Despite an advanced antiretroviral treatment programme for people living with HIV, numerous individuals in South Africa have advanced HIV disease and are not on effective treatment. Several clinical cases have been investigated that support this hypothesis, but much remains to be learnt.

Why is this variant worrying?

The short answer is, we don’t know. The long answer is, B.1.1.529 carries certain mutations that are concerning. They have not been observed in this combination before, and the spike protein alone has over 30 mutations. This is important because the spike protein is what makes up most of the vaccines.

We can also say that B.1.1.529 has a genetic profile very different from other circulating variants of interest and concern. It does not seem to be a “daughter of delta” or “grandson of beta” but rather represents a new lineage of SARS-CoV-2.
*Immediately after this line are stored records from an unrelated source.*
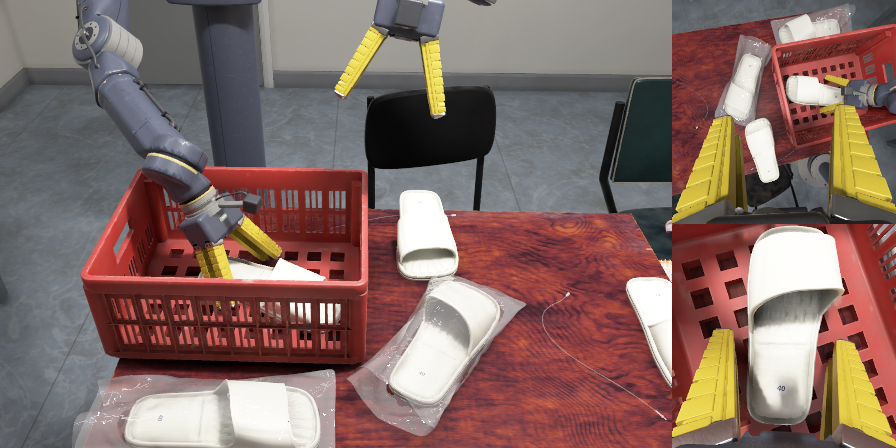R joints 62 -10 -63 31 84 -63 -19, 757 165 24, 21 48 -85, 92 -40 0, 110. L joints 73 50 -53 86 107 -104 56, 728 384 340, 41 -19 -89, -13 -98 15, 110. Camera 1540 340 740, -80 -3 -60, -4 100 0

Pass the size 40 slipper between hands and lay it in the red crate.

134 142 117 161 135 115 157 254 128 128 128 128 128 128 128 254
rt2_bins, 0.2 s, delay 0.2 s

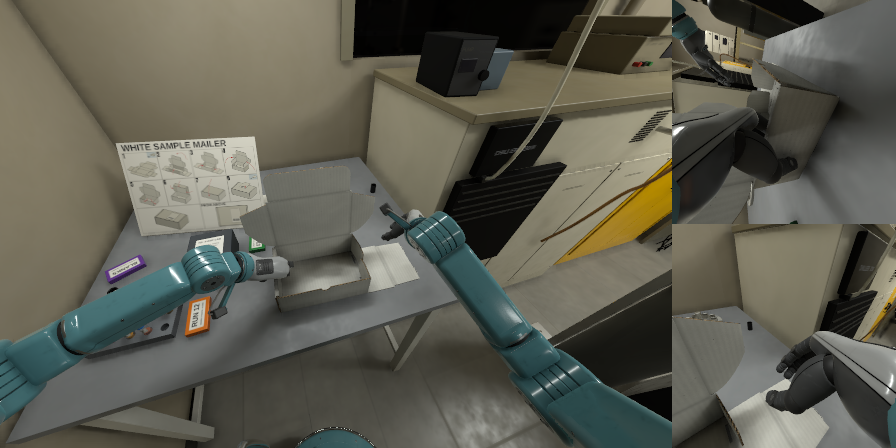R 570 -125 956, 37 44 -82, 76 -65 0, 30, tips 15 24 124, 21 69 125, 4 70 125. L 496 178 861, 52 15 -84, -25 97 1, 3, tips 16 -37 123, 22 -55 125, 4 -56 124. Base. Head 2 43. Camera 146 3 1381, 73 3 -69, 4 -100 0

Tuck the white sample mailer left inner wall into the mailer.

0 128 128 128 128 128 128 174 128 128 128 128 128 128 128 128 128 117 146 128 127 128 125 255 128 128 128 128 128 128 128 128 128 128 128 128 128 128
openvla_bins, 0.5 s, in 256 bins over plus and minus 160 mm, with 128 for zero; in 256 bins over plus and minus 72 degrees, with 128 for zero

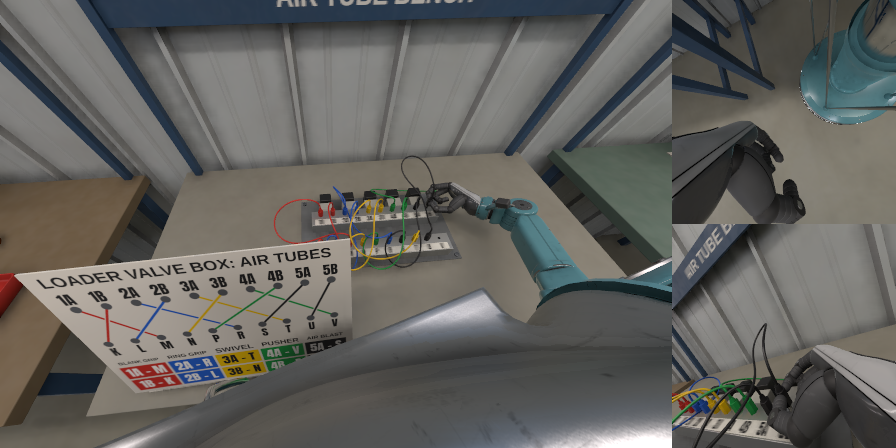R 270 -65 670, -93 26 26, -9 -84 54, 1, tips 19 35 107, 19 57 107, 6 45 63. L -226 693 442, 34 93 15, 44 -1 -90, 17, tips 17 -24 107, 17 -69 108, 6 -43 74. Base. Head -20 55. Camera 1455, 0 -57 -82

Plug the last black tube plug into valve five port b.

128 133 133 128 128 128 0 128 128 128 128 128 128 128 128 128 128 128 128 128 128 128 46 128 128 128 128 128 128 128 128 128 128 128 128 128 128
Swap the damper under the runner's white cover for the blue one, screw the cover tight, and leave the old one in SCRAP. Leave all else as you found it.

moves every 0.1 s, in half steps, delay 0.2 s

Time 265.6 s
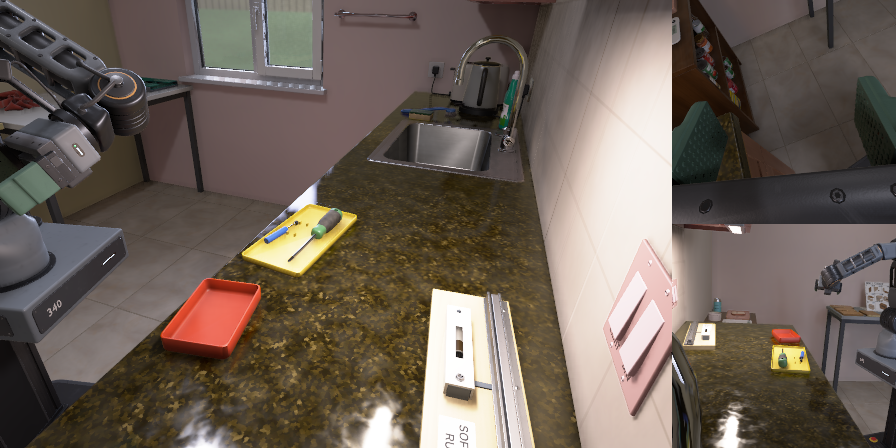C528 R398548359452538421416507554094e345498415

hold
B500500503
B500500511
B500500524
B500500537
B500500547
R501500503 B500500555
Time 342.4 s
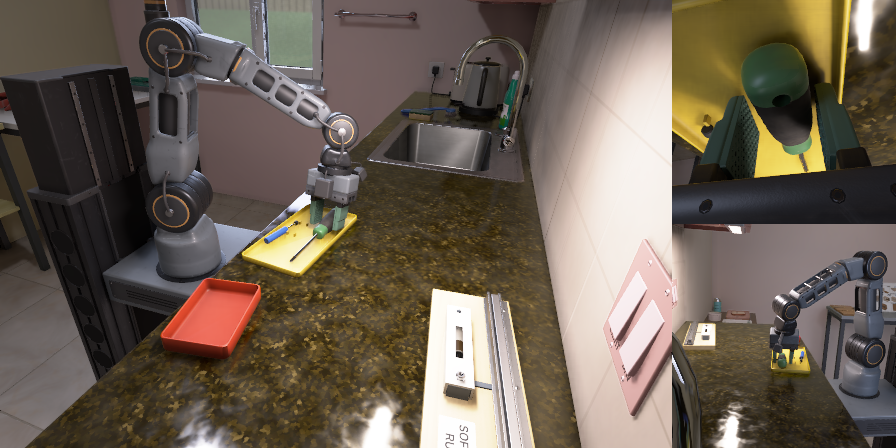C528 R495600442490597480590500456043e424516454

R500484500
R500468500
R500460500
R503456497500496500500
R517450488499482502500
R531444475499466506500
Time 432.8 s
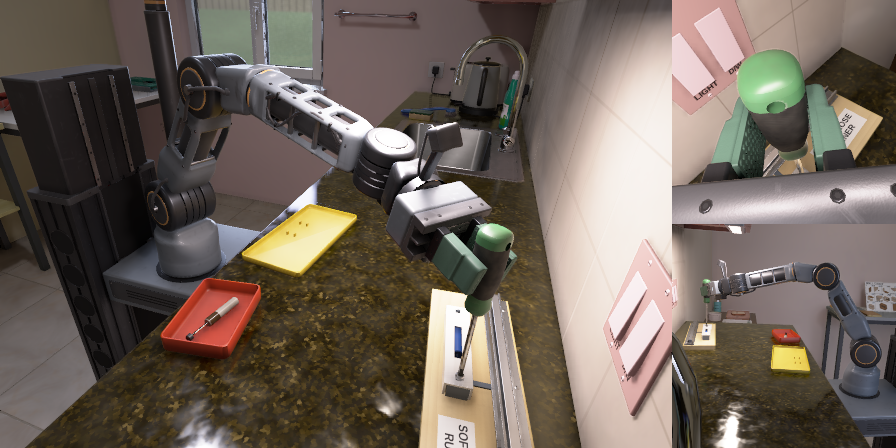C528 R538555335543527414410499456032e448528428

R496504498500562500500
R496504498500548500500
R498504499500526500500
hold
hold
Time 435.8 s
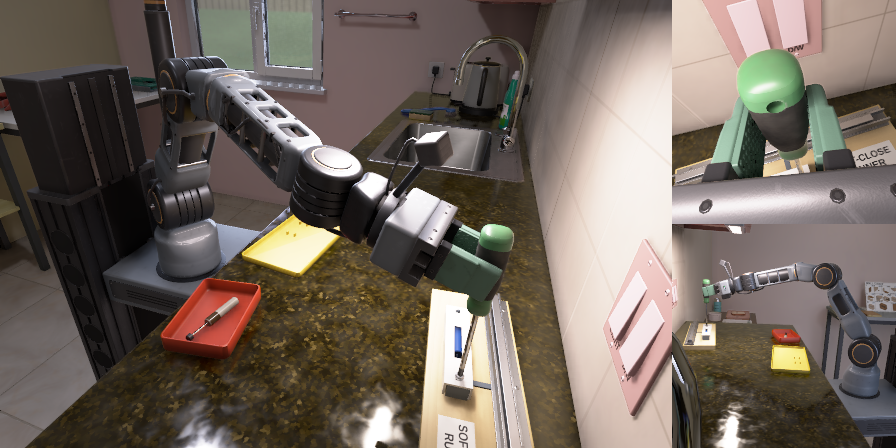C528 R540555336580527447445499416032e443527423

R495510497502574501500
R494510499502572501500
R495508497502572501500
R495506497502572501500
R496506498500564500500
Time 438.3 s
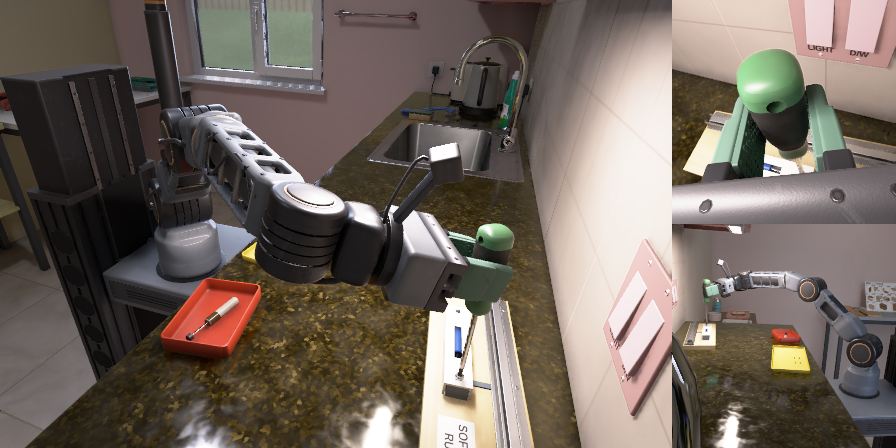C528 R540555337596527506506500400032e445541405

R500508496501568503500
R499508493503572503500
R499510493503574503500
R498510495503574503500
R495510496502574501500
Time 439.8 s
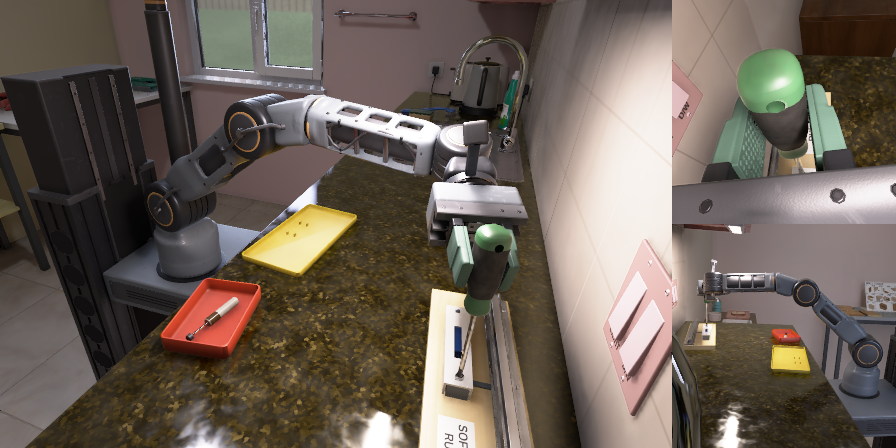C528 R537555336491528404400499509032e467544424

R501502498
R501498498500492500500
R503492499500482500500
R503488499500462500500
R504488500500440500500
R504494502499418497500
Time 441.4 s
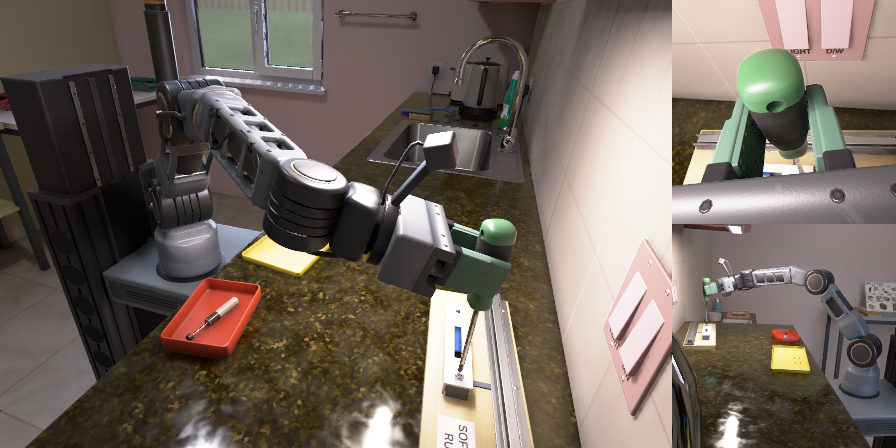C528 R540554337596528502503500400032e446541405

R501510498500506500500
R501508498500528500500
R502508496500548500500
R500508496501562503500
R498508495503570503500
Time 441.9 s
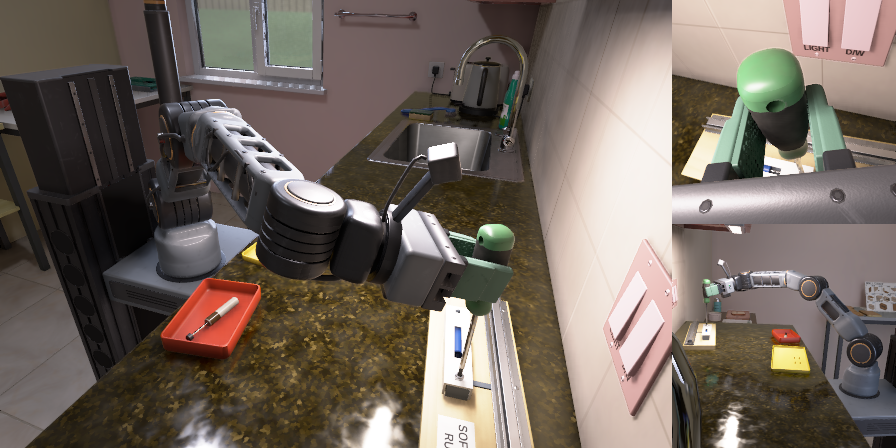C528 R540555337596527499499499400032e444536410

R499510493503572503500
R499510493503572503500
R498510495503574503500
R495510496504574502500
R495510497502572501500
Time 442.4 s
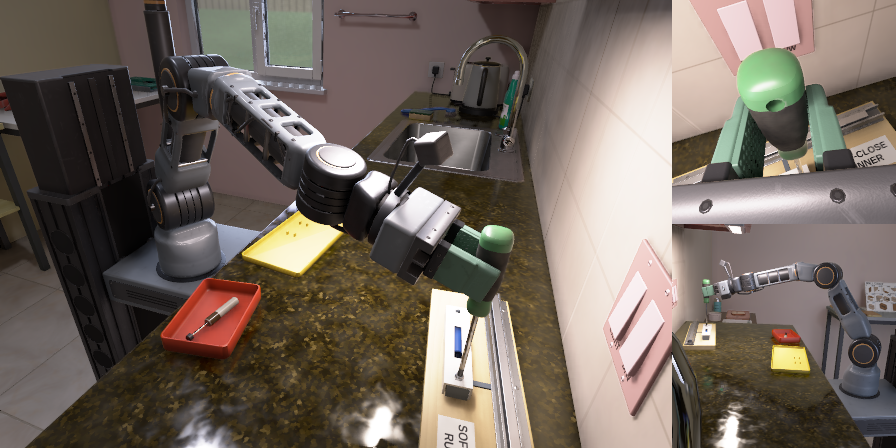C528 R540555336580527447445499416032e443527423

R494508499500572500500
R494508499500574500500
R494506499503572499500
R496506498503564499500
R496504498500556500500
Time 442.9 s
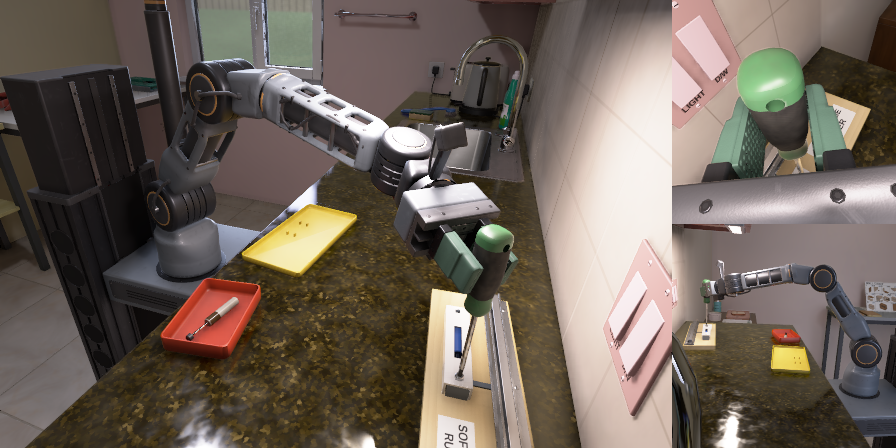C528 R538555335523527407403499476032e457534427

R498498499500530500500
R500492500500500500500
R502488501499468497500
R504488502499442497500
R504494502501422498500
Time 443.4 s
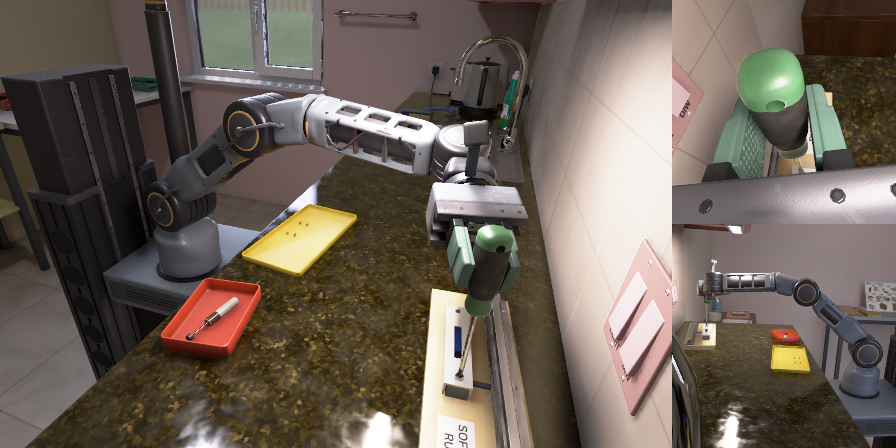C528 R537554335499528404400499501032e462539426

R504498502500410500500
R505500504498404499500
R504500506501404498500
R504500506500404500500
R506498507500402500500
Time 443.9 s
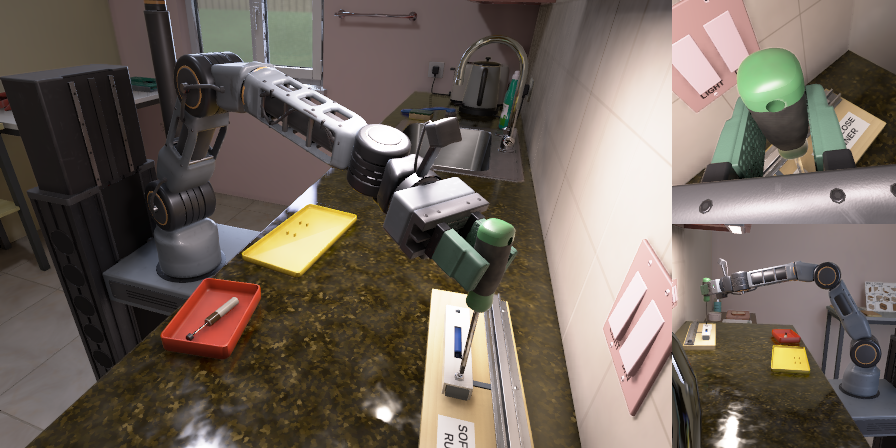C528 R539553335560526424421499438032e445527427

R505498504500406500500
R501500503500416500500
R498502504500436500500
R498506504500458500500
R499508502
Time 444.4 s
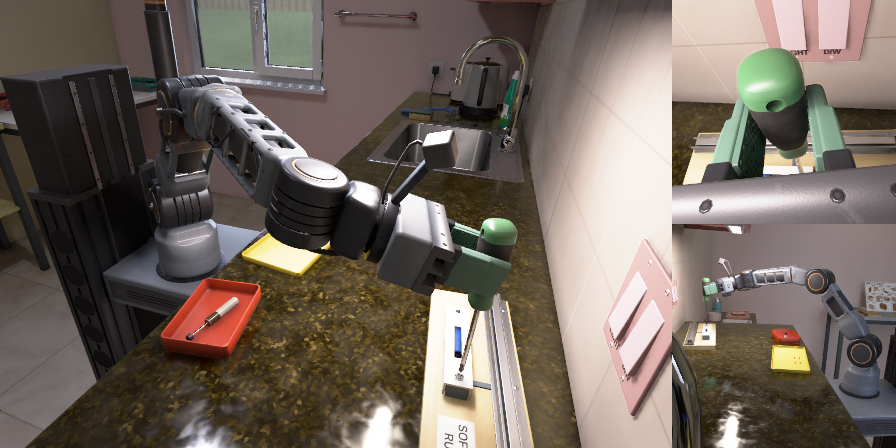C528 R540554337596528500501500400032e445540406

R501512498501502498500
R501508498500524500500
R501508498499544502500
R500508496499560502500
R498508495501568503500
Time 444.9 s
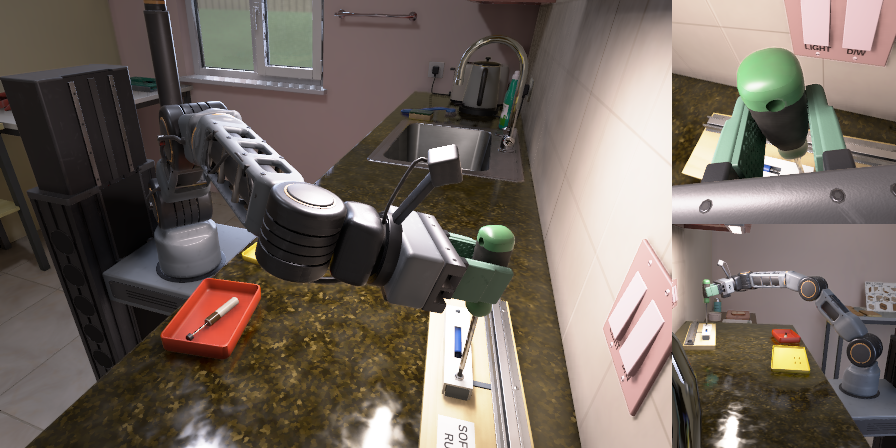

Some of its genetic changes are known from other variants and we know they can affect transmissibility or allow immune evasion, but many are new and have not been studied as yet. While we can make some predictions, we are still studying how far the mutations will influence its behaviour.

We want to know about transmissibility, disease severity, and the ability of the virus to “escape” the immune response in vaccinated or recovered people. We are studying this in two ways.

Firstly, careful epidemiological studies seek to find out whether the new lineage shows changes in transmissibility, ability to infect vaccinated or previously infected individuals, and so on.

At the same time, laboratory studies examine the properties of the virus. Its viral growth characteristics are compared with those of other virus variants and it is determined how well the virus can be neutralised by antibodies found in the blood of vaccinated or recovered individuals.

In the end, the full significance of the genetic changes observed in B.1.1.529 will become apparent when the results from all these different types of studies are considered. It is a complex, demanding and expensive undertaking, which will carry on for months, but indispensable to understand the virus better and devise the best strategies to combat it.